Credit...Wesley Allsbrook

It was the morning after the election. The bottle of Champagne I’d opened as part of an anticipated victory celebration still sat on the coffee table, only one-third finished, the unconsumed flat remainder marking the exact moment that my future, as a transgender American, became uncertain.

I wanted to hear Hillary Clinton’s concession speech, but she was late to the podium. On TV, a commentator speculated that Mrs. Clinton had lost because of her party’s focus on things like trans rights — “boutique issues,” they were called.

A boutique — a place where you’d shop for, say, artisan pantyhose — is not the first place I’d associate with an individual’s quest for equal protection under the law, but then what did I know? I was now one of the people from whom the country had been “taken back.”

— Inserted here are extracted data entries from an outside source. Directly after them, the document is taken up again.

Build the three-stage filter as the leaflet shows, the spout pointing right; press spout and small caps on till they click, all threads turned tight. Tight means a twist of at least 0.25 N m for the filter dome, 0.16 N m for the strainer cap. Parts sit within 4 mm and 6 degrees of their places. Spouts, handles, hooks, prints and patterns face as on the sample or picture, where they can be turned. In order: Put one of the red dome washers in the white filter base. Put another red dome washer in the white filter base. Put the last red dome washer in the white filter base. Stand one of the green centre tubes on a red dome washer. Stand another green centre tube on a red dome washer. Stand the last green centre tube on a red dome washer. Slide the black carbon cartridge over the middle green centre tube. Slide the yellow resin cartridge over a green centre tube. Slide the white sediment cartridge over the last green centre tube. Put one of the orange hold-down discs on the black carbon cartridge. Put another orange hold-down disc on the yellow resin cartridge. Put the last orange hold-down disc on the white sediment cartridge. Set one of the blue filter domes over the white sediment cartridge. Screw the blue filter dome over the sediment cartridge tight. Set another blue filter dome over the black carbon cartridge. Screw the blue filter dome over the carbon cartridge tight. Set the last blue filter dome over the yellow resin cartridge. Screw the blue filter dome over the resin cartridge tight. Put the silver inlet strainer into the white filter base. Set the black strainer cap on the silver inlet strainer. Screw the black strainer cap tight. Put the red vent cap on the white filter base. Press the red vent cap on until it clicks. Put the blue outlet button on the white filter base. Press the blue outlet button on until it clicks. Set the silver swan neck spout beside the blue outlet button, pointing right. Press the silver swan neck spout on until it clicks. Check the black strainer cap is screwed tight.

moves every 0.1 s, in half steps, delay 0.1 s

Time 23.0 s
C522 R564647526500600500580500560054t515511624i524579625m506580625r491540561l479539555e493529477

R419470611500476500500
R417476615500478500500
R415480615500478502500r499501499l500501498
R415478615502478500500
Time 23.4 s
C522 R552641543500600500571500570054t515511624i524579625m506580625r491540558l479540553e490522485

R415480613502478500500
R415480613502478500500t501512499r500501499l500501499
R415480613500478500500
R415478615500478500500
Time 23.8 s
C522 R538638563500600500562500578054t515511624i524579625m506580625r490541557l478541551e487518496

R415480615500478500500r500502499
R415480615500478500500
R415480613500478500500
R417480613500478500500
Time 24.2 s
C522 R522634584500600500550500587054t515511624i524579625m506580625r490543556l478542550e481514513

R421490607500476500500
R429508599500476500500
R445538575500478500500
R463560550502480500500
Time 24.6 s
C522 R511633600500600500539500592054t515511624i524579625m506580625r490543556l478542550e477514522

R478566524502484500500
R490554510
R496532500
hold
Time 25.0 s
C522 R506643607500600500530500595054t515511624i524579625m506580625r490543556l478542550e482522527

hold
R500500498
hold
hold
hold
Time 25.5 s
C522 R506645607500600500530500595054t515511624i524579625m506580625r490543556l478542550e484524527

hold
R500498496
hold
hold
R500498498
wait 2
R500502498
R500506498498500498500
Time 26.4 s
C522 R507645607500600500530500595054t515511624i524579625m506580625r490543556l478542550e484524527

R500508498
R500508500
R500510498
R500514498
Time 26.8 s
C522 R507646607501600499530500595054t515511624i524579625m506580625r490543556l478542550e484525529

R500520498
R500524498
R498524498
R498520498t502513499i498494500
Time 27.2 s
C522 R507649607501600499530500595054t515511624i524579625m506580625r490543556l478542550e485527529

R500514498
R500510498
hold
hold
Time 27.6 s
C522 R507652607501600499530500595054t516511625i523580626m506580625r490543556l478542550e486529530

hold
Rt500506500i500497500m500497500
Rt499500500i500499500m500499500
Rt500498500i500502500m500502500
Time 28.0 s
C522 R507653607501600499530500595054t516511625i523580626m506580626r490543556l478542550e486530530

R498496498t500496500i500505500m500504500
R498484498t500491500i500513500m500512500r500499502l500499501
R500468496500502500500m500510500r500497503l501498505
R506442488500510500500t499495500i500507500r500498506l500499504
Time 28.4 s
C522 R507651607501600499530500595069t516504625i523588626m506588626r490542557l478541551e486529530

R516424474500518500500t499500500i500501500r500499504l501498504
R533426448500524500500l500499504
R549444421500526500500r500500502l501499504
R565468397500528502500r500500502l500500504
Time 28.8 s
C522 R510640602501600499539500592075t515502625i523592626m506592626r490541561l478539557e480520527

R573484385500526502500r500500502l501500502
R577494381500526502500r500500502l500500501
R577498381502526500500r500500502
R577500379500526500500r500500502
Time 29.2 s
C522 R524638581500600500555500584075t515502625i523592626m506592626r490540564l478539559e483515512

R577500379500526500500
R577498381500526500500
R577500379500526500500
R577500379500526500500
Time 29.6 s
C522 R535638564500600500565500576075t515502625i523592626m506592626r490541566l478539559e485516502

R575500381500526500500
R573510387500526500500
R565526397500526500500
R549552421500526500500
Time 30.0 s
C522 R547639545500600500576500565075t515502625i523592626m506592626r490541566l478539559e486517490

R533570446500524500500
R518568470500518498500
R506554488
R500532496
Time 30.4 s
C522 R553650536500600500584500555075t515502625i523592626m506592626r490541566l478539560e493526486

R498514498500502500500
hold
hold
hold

The phrase echoed unpleasantly in my mind. A boutique issue? Is this what my fellow Americans had thought of my fight for dignity all along?

It wasn’t the first time I’d heard it. This summer, Bill Maher cautioned that “there’s no room for boutique issues in an Armageddon election.” He volunteered to put his own pet cause — “legalized weed” — to one side if it would help the party win Ohio. “And you know me, I have seeds in my urine.” Apparently providing a person like me with health care and protecting me from violence and discrimination in the workplace were on the same order of magnitude as the right to roll a doober.

Nov. 8 is over, and legalized pot did very well, thank you. The future of L.G.B.T. rights is more tenuous.

This is not only because Donald J. Trump’s administration is filling up with people who oppose L.G.B.T. equality. It’s because the Democrats may now dismiss our urgent needs as unaffordable luxuries, and back off the fight. As a local Democratic official in Ohio put it in a memo to the Clinton campaign: “Look, I’m as progressive as anybody, O.K.? But people in the heartland thought the Democratic Party cared more about where someone else went to the restroom than whether they had a good-paying job.”

I was present in 2014 when President Obama signed an executive order expanding a ban on L.G.B.T. discrimination in the workplace, so close to the president that I could have thrown glitter into his graying hair if I’d taken the notion. It was one of the proudest moments of my life.

That order could be one of the first things to go in January when President Trump “erases the Obama presidency” on Day 1 of his administration (in the words of Stephen Moore, a Trump adviser and Heritage Foundation fellow). Other issues on the chopping block could include the lifting of the ban on transgender military service and the Justice Department’s backing of trans students under Title IX.

Mr. Trump has occasionally expressed support for L.G.B.T. issues, although, as usual, it’s impossible to know his core values. He has opposed a constitutional amendment banning marriage equality. And yet he’s also pledged to appoint a Supreme Court justice who would overturn the Supreme Court’s ruling that legalized same-sex marriage.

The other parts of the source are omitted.